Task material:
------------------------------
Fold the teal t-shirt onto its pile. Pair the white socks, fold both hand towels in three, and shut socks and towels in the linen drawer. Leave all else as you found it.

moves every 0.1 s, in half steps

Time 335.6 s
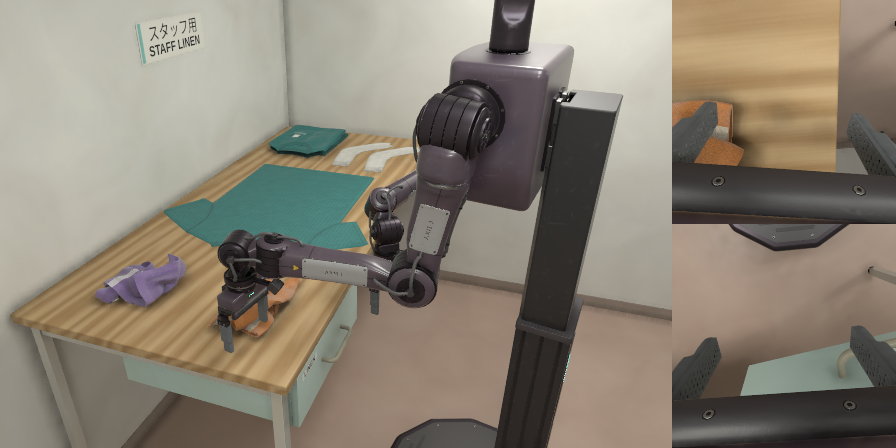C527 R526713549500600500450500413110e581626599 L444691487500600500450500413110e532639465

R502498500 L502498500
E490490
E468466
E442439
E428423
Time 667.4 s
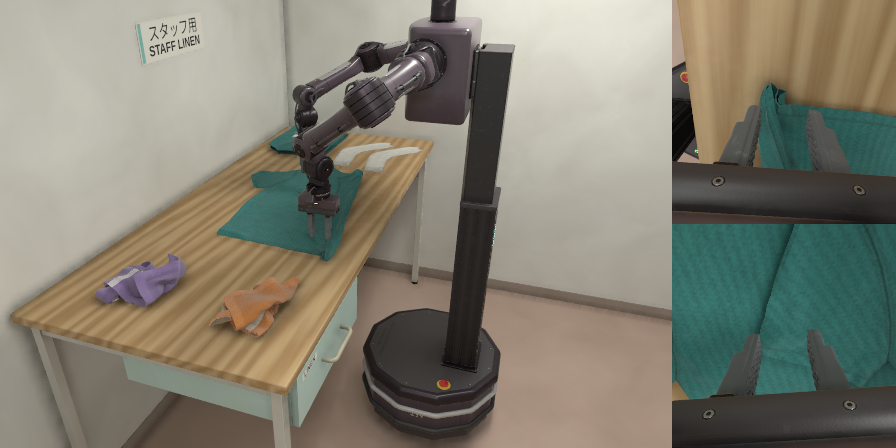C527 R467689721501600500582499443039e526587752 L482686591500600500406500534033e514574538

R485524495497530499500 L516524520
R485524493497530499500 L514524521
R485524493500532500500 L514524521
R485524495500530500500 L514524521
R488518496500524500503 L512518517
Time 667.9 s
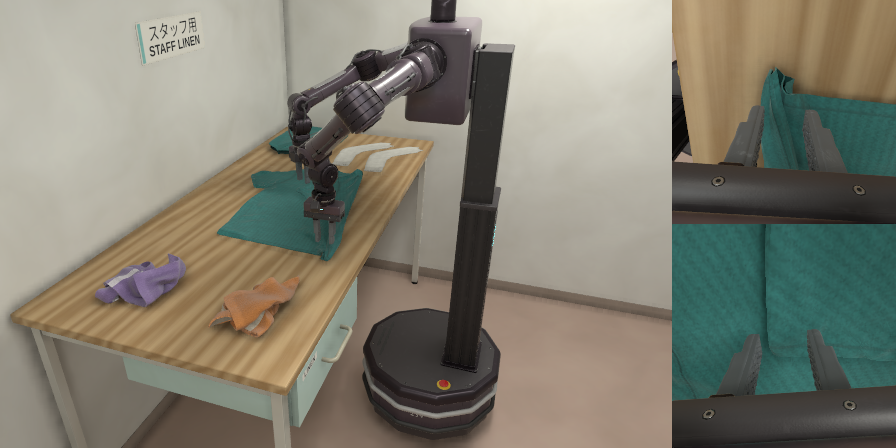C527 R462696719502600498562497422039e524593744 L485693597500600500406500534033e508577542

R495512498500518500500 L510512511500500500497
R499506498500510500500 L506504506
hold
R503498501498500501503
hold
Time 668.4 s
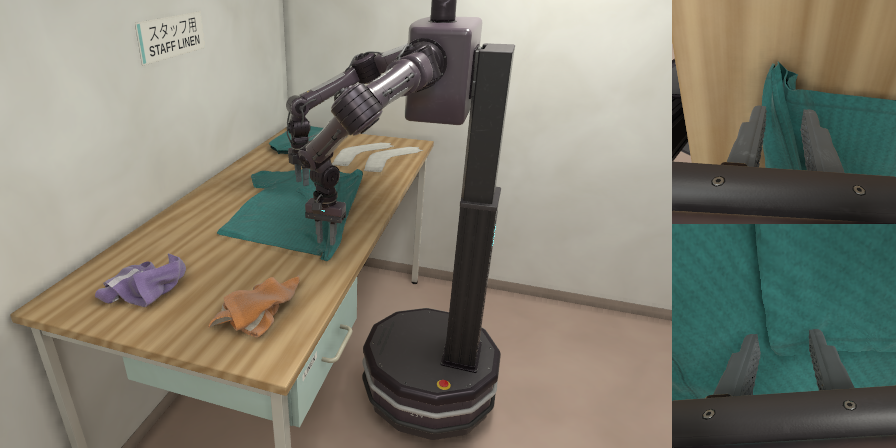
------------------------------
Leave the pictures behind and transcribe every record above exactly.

Fold the teal t-shirt onto its pile. Pair the white socks, fold both hand towels in three, and shut socks and towels in the linen drawer. Leave all else as you found it.

moves every 0.1 s, in half steps

Time 335.6 s
C527 R526713549500600500450500413110e581626599 L444691487500600500450500413110e532639465

R502498500 L502498500
E490490
E468466
E442439
E428423
Time 667.4 s
C527 R467689721501600500582499443039e526587752 L482686591500600500406500534033e514574538

R485524495497530499500 L516524520
R485524493497530499500 L514524521
R485524493500532500500 L514524521
R485524495500530500500 L514524521
R488518496500524500503 L512518517
Time 667.9 s
C527 R462696719502600498562497422039e524593744 L485693597500600500406500534033e508577542

R495512498500518500500 L510512511500500500497
R499506498500510500500 L506504506
hold
R503498501498500501503
hold
Time 668.4 s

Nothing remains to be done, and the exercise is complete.